Inzicht en kennis zijn het allerbelangrijkst. In het algemeen hebben gemeenten, net als andere organisaties, onvoldoende zicht op hun contractniveau als het gaat applicatieleveranciers. Door goed zicht te hebben op de huidige situatie kunnen organisaties het beste omgaan met een mogelijke vendor lock-in. Welke applicaties heb ik nodig, welke applicaties zijn daadwerkelijk in gebruik en zijn er meerdere van dit soort applicaties in mijn IT-landschap aanwezig? Door antwoord te hebben op deze vragen, heeft een organisatie genoeg kennis om een discussie aan te gaan met de vendor, op het moment dat de organisatie een andere weg in wil slaan. Vaak worden door verkeerd inzicht of gebrek hieraan, verkeerde beslissingen genomen. Inzicht geeft de organisatie de kans intern de discussie te voeren over pad-afhankelijkheid en op basis van het verkregen inzicht de risico’s te benoemen en zo mogelijk te beperken.
Als het een organisatie zelf niet lukt om duidelijk zicht te krijgen op hun softwaregebruik, is het verstandig om hier externe hulp voor in te schakelen.
Verschillende applicaties afnemen van 1 leverancier, die goed samenwerken, waarbij de onderlingen koppelingen goed functioneren en de interface hetzelfde is, lijkt me geen lock-in maar een bewuste keuze.
Dat er geen API’s zijn voor andere (externe) software is natuurlijk wel vervelend, maar vrij standaard in de software wereld (hoewel dat steeds beter wordt).
Wat wel als vervelend wordt ervaren is dat je geen keuze hebt in de onderliggende infrastructuur, zoals de gebruikte database. Want in tegenstelling tot wat Coen stelt levert Centric nog geen ondersteuning op PostgreSQL. Bij elk probleem zul je de applicatie dus moeten testen op Oracle en dat levert weer extra beheer op.
Het zou mooi zijn als de software database onafhankelijk wordt gemaakt, dan is er vrije keuze.
@ Ad Gerrits
Beste Ad, ik ken de situatie natuurlijk niet alleen van de overheden maar bij overheden speelt die doorgaans wel, het sterkst en stuitender, gewoon bij herhaling. Waar het mij om gaat is dat dat liedje zo voorspelbaar is dat het stuitend is dat het mogelijk blijft dat falende leveranciers gewoon weer mee mogen tenderen en als ze het idee hebben dat de klant hun procesje niet op orde hebben of volgen, als eerste bij de rechter staan.
Common sense, deemoed, het idee dat we het hier wel over miljarden aan gemeenschapsgeld hebben spelen dan klaarblijkelijk geen enkele rol meer.
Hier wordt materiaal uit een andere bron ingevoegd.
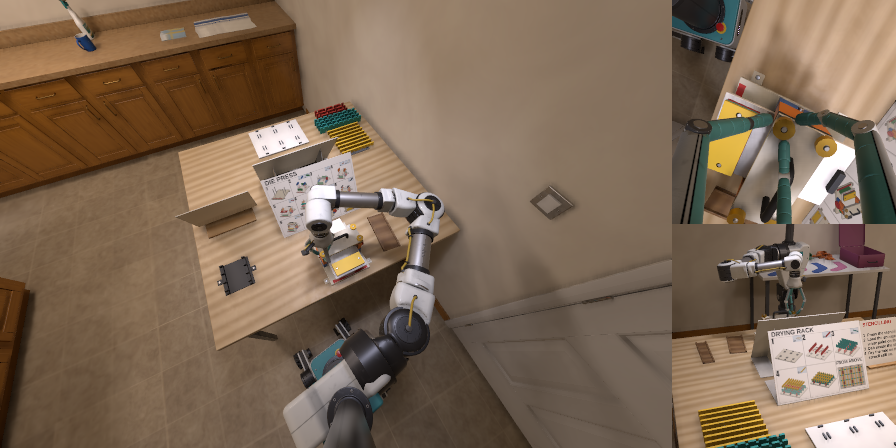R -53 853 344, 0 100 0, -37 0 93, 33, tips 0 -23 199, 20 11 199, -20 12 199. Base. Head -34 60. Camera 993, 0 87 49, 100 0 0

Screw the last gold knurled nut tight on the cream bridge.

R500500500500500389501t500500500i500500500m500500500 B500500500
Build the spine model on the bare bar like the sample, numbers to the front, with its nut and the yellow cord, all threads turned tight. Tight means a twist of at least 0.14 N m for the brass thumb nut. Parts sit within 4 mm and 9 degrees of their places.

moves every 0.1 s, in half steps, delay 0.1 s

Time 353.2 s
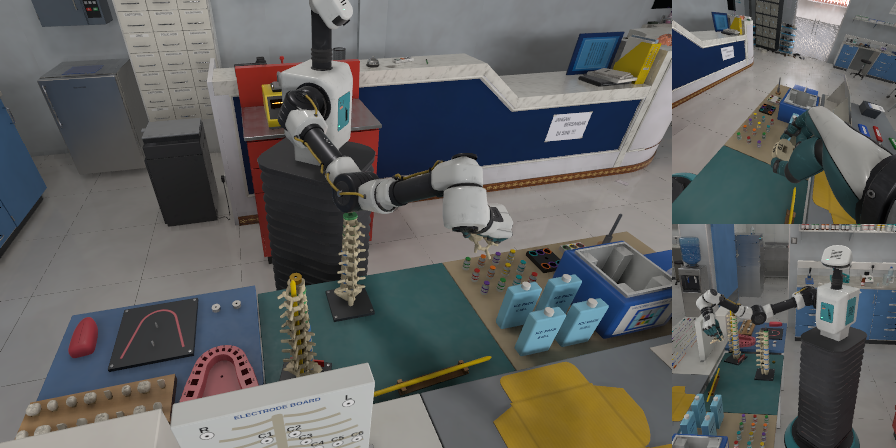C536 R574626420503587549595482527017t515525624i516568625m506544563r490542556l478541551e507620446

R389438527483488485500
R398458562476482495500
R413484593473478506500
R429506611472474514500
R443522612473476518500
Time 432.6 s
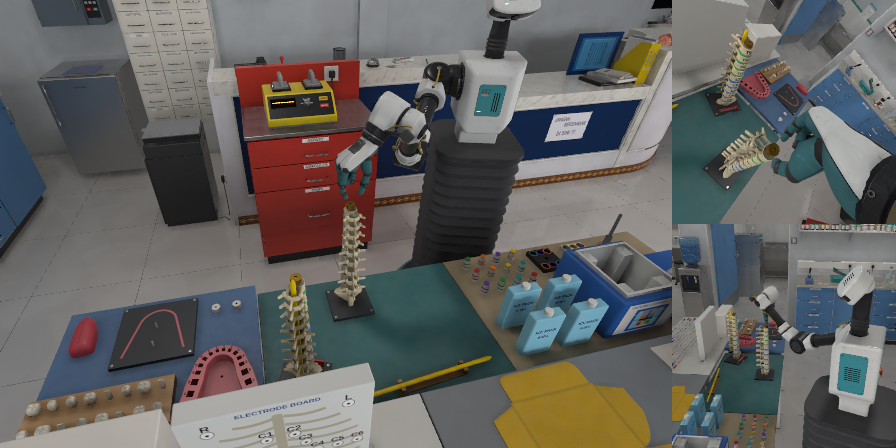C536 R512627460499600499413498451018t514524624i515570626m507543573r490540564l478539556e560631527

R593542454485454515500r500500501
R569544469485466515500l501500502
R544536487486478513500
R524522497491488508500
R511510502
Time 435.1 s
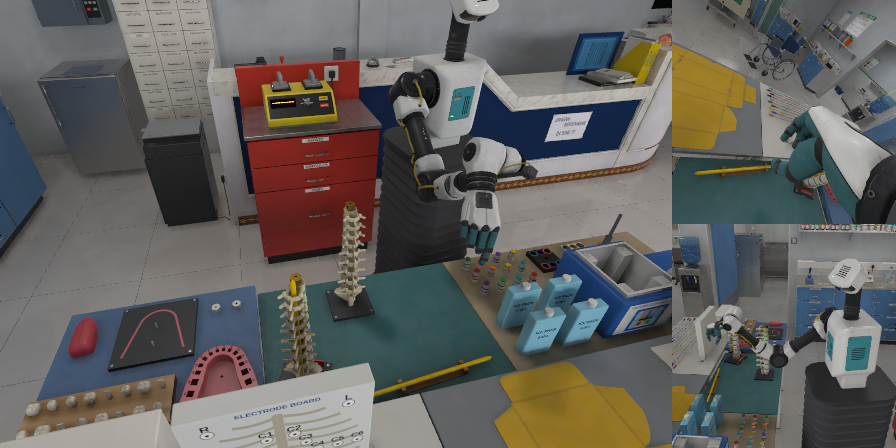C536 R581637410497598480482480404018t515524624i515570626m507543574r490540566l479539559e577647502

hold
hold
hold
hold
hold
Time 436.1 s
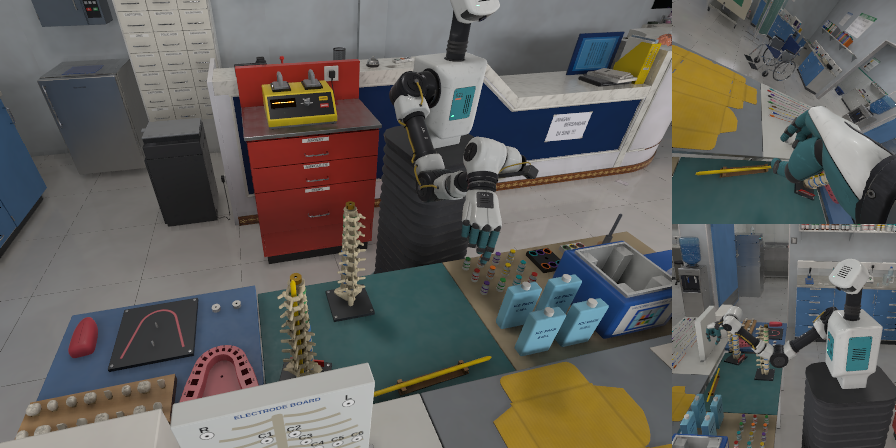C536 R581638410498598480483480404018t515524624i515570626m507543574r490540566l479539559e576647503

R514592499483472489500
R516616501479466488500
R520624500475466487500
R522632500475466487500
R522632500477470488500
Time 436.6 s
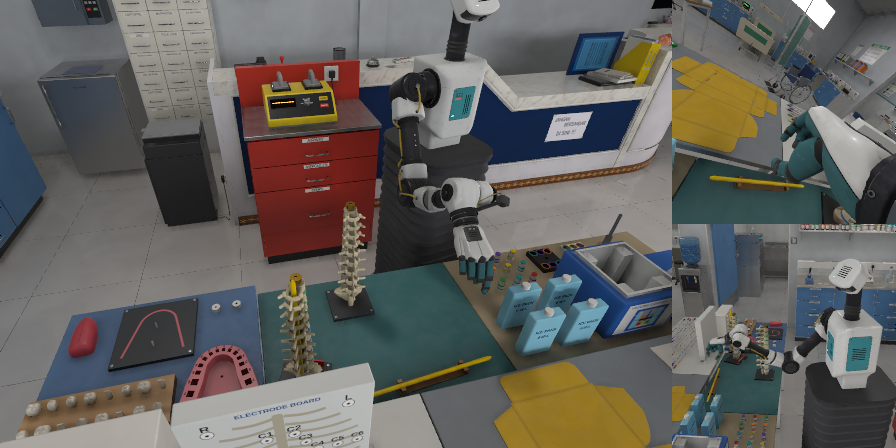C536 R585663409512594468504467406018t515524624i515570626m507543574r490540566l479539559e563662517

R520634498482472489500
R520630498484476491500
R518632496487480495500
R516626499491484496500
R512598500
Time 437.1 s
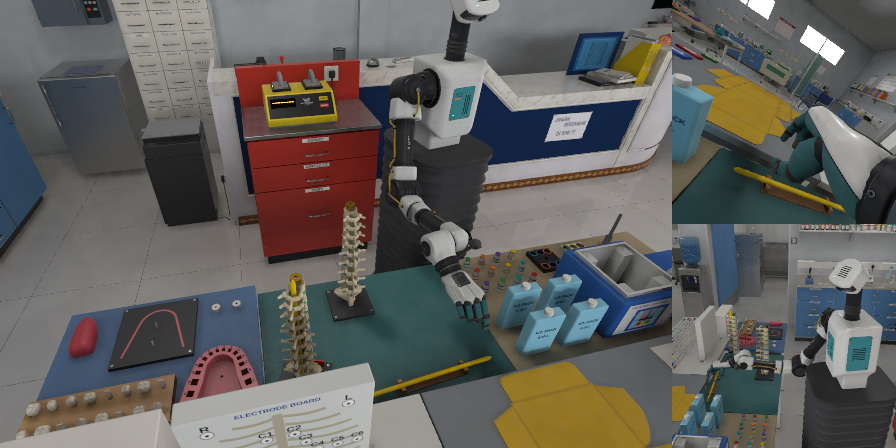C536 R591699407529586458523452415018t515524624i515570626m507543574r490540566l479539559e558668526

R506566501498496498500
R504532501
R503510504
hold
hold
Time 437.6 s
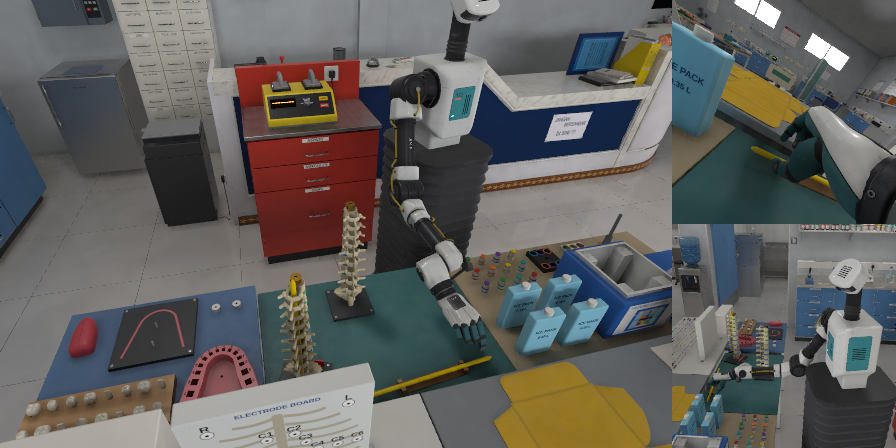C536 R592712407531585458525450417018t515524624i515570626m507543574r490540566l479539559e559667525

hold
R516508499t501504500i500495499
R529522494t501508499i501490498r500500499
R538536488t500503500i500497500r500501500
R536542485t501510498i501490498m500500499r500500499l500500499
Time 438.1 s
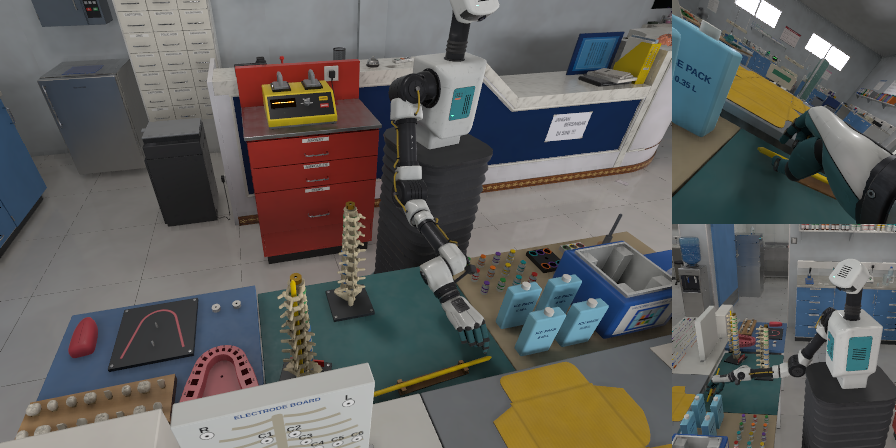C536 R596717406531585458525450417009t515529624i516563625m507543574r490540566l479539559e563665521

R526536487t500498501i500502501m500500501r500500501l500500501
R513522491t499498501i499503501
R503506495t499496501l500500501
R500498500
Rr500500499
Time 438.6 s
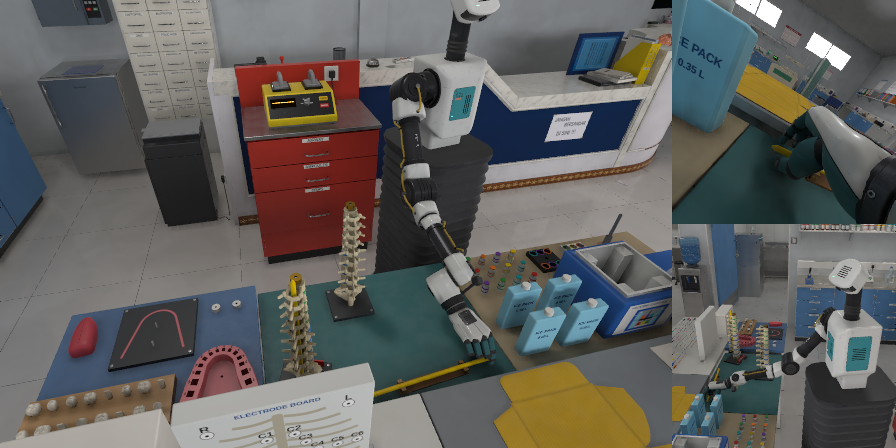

@Jeen Opperdijk: Zoals ik schreef: technisch gezien draaien de applicaties van Centric op PostgreSQL. Echter, zoals u beaamt, Centric levert geen ondersteuning mits de applicatie van Centric draaien op een Oracle database. Prachtig voorbeeld van een “Centric/Oracle vendor lock-in” die daarmee een verkwisting van gemeenschapsgeld aan onnodige Oracle licenties veroorzaakt.
In mijn optiek is de door u genoemde “vrije keuze” het tegenovergestelde van het statement in dit artikel..
Een vendor lock-in voorkomen is niet alleen een ruime keuze tussen leveranciers (hoewel dat bij de lokale overheid ook valt te betwisten, gezien eerdere artikelen op deze site), maar de mogelijkheid te kunnen wisselen van leverancier zonder substantiële omschakelingskosten of ongemak. Door gebruik te maken van Open Source databases, OS, virtualisatie etc. is dit mogelijk.